Рыбка обиженно булькнула и в разговор больше не встревала…
— А мы, — эхом прошелестело рядом, — Лучш-ш-ше замаскированы!
— Кто это здесь буш-шует? — передразнил-спросил чугунный рыцарь с окраин Реттерхальма.
— Мы буш-ш-ш-ш-шуем! — прошелестело-прошипело, как мороз по коже. — Дети Ш-ш-шумса!..
— И где же вы? Невидимые, что ли? — Двух-х-хмерные мы-с-с-с… Не видно нас-с-с, ес-с-сли не прис-с-смотретьс-сся! Видиш-ш-шь тени у ног своих-х-х? Так это мы… Плос-с-ские… А потому и незаметные…
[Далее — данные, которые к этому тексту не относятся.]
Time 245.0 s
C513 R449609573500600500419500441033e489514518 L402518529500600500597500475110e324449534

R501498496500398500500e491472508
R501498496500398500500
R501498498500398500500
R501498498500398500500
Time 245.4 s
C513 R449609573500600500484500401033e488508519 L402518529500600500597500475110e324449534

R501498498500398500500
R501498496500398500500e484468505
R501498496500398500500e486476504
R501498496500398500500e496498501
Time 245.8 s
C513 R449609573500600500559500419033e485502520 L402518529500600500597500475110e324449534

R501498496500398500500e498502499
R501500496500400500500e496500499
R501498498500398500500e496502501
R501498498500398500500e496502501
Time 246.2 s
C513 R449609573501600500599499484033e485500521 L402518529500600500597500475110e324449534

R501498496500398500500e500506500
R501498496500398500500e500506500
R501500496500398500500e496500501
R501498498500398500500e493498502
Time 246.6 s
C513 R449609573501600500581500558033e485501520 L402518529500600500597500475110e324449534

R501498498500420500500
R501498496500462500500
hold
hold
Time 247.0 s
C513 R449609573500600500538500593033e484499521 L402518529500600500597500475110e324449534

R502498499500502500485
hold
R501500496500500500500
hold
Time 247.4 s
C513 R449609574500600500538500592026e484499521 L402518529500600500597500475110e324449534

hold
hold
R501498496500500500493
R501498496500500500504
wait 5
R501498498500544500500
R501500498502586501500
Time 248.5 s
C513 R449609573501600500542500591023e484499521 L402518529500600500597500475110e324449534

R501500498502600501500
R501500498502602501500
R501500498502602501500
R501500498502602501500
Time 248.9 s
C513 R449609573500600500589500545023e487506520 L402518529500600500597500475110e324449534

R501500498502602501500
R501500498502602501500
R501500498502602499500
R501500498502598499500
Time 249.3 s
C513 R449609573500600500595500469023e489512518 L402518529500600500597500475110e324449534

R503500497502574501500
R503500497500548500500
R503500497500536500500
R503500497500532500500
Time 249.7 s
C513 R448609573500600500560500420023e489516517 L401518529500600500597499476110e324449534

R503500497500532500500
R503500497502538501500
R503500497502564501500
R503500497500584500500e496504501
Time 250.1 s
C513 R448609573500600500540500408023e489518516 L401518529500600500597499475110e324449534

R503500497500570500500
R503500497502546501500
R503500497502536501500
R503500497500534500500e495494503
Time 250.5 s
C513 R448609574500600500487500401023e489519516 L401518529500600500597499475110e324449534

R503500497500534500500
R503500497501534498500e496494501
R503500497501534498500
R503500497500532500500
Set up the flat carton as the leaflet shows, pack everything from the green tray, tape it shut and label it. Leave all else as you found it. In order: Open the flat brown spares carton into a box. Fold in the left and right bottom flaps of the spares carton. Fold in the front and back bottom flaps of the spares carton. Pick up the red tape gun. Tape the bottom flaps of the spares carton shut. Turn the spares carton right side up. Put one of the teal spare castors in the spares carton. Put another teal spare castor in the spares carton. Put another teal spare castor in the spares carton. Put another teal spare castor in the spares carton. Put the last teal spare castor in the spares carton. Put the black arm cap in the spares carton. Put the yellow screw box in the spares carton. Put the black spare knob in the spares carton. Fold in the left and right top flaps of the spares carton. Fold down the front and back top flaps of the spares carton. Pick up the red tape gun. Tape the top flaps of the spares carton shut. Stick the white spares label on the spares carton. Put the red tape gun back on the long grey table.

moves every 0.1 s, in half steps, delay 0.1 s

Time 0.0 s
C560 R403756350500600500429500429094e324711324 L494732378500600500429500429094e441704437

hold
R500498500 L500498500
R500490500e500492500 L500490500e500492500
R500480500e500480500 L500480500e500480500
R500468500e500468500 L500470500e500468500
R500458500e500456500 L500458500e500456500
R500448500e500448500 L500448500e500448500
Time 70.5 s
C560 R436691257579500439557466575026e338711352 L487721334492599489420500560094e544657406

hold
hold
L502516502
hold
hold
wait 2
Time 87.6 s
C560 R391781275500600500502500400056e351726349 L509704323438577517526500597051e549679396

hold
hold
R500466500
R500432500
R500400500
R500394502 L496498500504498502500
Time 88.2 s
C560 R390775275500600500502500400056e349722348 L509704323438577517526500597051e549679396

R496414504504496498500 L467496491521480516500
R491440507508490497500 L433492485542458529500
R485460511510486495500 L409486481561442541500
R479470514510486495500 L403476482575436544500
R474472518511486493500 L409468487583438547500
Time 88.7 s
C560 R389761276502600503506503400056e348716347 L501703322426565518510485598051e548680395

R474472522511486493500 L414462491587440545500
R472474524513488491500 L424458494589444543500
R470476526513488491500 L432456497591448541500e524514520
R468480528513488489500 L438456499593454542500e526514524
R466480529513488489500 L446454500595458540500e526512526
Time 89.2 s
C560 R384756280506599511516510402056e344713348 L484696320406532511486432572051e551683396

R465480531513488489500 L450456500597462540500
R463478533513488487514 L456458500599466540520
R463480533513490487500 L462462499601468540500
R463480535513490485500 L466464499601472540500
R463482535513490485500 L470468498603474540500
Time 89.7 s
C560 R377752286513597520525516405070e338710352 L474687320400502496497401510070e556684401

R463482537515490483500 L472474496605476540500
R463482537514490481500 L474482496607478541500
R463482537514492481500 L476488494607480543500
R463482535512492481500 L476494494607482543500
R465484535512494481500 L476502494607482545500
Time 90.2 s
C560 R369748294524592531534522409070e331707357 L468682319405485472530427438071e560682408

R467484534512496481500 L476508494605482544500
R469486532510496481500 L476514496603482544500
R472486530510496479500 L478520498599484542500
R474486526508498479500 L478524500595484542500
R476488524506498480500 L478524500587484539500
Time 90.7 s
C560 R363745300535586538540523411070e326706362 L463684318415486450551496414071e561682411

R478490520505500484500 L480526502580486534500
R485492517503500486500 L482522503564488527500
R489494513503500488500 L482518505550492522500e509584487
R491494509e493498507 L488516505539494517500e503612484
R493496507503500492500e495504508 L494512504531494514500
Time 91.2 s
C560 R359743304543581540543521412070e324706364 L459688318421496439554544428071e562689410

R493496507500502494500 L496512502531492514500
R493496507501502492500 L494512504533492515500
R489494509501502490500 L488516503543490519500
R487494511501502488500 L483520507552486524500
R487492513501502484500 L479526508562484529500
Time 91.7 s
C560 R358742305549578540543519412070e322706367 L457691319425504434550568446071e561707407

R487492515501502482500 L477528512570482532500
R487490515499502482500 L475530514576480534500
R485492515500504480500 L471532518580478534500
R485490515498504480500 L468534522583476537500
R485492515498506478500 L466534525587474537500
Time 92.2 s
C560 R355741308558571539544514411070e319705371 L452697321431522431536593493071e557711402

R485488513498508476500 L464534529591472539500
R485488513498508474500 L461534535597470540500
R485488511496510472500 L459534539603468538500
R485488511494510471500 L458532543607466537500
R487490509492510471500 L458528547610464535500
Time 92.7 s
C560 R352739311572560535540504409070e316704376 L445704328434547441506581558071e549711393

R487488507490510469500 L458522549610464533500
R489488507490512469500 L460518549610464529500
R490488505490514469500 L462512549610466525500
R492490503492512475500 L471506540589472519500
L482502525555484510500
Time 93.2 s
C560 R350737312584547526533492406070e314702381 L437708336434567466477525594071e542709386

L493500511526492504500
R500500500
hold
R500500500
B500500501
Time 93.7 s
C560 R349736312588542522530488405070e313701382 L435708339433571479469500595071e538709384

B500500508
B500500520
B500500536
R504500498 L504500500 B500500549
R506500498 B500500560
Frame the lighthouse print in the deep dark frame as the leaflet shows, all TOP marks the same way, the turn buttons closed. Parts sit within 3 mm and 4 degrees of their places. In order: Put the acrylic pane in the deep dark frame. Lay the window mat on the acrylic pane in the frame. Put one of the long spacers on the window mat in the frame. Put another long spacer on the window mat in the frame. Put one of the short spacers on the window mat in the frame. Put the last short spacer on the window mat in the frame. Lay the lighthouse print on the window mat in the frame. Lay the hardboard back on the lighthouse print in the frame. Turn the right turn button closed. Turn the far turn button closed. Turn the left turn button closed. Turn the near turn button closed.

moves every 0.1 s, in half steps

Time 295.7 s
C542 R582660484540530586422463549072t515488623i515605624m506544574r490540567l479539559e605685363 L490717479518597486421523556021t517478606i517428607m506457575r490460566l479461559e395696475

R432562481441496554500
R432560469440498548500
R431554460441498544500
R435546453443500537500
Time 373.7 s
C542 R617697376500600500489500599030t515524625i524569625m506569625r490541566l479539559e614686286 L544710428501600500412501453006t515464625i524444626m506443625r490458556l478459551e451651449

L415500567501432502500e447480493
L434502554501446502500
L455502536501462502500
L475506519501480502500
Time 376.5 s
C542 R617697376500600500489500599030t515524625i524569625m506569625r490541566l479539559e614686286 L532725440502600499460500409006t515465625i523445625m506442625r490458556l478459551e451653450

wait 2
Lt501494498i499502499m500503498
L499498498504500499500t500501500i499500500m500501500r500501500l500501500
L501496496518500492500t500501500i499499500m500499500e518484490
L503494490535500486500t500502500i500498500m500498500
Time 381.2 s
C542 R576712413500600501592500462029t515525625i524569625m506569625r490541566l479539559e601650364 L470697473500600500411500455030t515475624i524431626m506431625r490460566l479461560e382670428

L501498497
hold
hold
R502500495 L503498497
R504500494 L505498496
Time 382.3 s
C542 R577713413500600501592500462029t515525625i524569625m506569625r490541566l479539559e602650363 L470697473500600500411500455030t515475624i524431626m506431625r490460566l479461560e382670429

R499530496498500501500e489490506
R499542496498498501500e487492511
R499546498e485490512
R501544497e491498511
— И кто же вас, таких незаметных, и вдруг углядел и сюда сослал?
— Южаков… Мальчиш-ш-шка… Он хочет сжеч-ч-чь первооснову наш-ш-шу! А тогда мы рас-с-стаем и превра…
Но во что они превратятся, памятники так и не узнали: «Дети Шумса» растаяли так же внезапно, как и появились. Видимо — Нилка с Южаковым добрались-таки до двухмерного рулона и швырнули его в огонь. Вот только неясно, откуда теперь столько полтергейстов развелось на Земле: вроде бы и невидимые, а предметы швыряют не хуже метателей молота!.. Уж не в них ли «превра…»?
И только бронзовый Павлик Морозов пожалел вдруг, что он не из той, нетускнеющей бронзы, из которой на далёком Марсе-Итане отливали Колокола Памяти — памятник скорби о погибших городах и безвинно убиенных их жителях… Был бы тогда Павлик не Павликом, а колоколом, и звонил бы в особо тёмные ночи печально так, скорбно и протяжно, как звонят на Земле Колокола Хатыни. И разносился бы бронзовый звон над уснувшим Итаном, над красными песками его…
Или — быть сверкающим ободком иконы, что в Корабельной Церкви в Старотополе, и со стены храма смотреть на кораблики — самодельные, разные, но в каждом — надежда на чудо, на то, что сбудется то, в чём человек уже помочь не в силах… И просить за них Бога, чтобы отвлёкся тот от небесных дрязг да заметил бы безвинно страдающих на Земле…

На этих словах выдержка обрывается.